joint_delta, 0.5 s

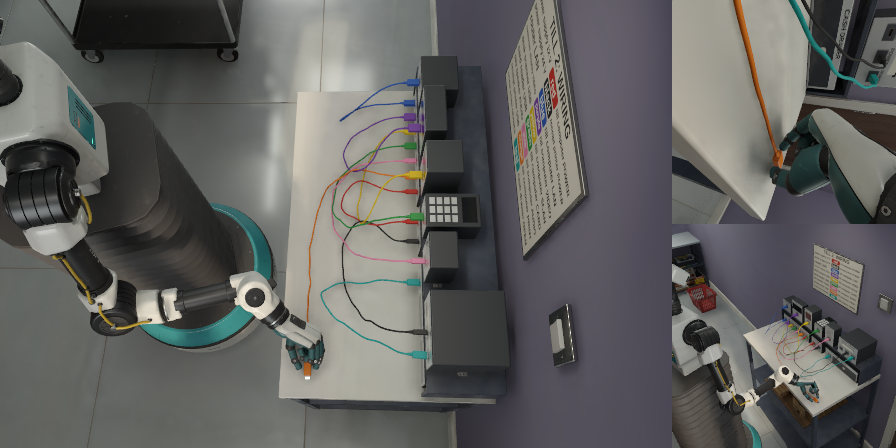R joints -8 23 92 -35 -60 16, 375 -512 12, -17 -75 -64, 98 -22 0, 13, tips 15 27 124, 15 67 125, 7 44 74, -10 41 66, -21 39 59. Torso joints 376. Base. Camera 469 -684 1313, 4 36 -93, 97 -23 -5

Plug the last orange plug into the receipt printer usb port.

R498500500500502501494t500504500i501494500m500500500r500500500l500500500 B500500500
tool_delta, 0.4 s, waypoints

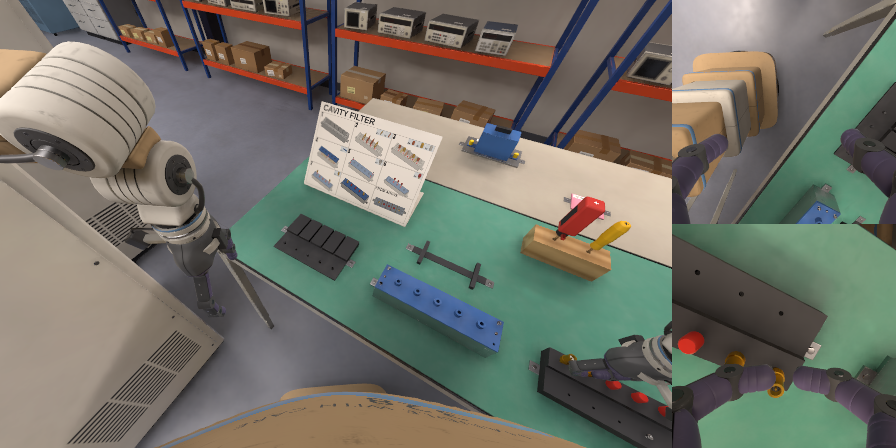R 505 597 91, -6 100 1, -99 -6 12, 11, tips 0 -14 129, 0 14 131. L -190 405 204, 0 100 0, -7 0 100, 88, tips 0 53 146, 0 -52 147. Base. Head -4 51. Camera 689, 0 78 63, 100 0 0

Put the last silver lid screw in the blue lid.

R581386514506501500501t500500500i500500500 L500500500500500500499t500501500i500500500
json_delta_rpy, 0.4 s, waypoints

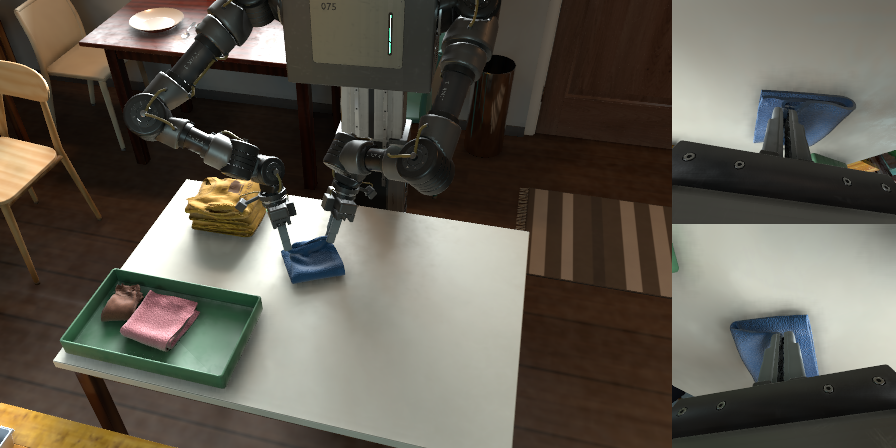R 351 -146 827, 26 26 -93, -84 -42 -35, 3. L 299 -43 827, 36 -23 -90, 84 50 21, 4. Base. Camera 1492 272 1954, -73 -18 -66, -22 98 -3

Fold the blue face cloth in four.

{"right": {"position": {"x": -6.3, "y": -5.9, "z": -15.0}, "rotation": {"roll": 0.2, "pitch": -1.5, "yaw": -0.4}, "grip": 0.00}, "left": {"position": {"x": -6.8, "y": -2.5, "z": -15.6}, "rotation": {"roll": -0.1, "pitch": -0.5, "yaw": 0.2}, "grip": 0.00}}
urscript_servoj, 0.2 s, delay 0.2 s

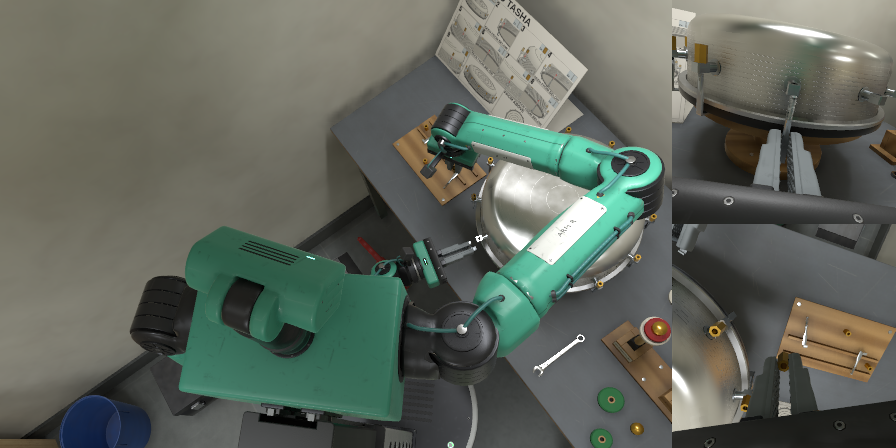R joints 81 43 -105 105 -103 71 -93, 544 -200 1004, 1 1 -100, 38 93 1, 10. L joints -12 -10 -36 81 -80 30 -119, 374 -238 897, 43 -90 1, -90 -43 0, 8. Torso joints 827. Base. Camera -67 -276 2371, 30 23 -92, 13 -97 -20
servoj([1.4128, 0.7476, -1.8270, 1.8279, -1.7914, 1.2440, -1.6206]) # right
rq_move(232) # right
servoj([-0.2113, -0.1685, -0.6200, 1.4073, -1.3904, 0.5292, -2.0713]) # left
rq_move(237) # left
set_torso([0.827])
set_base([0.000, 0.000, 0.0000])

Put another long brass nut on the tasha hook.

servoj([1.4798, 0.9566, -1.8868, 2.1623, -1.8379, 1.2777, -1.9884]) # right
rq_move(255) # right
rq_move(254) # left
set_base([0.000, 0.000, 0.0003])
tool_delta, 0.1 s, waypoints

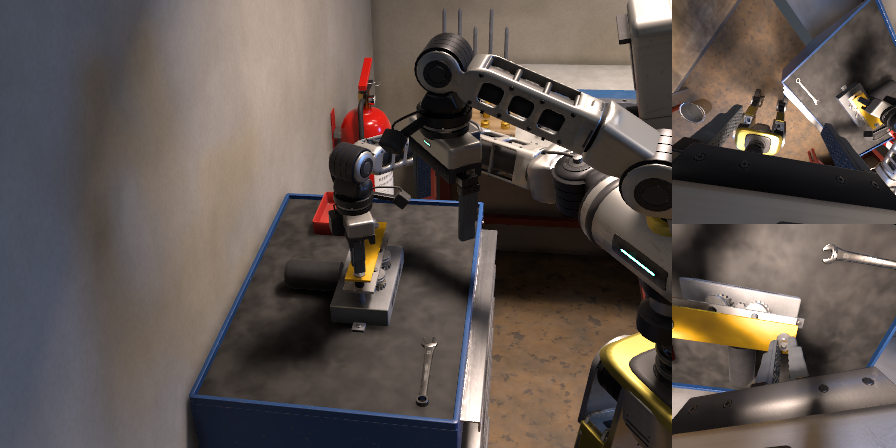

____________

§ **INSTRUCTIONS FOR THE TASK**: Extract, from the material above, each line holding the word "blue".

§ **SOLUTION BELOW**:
Put the last silver lid screw in the blue lid.
Fold the blue face cloth in four.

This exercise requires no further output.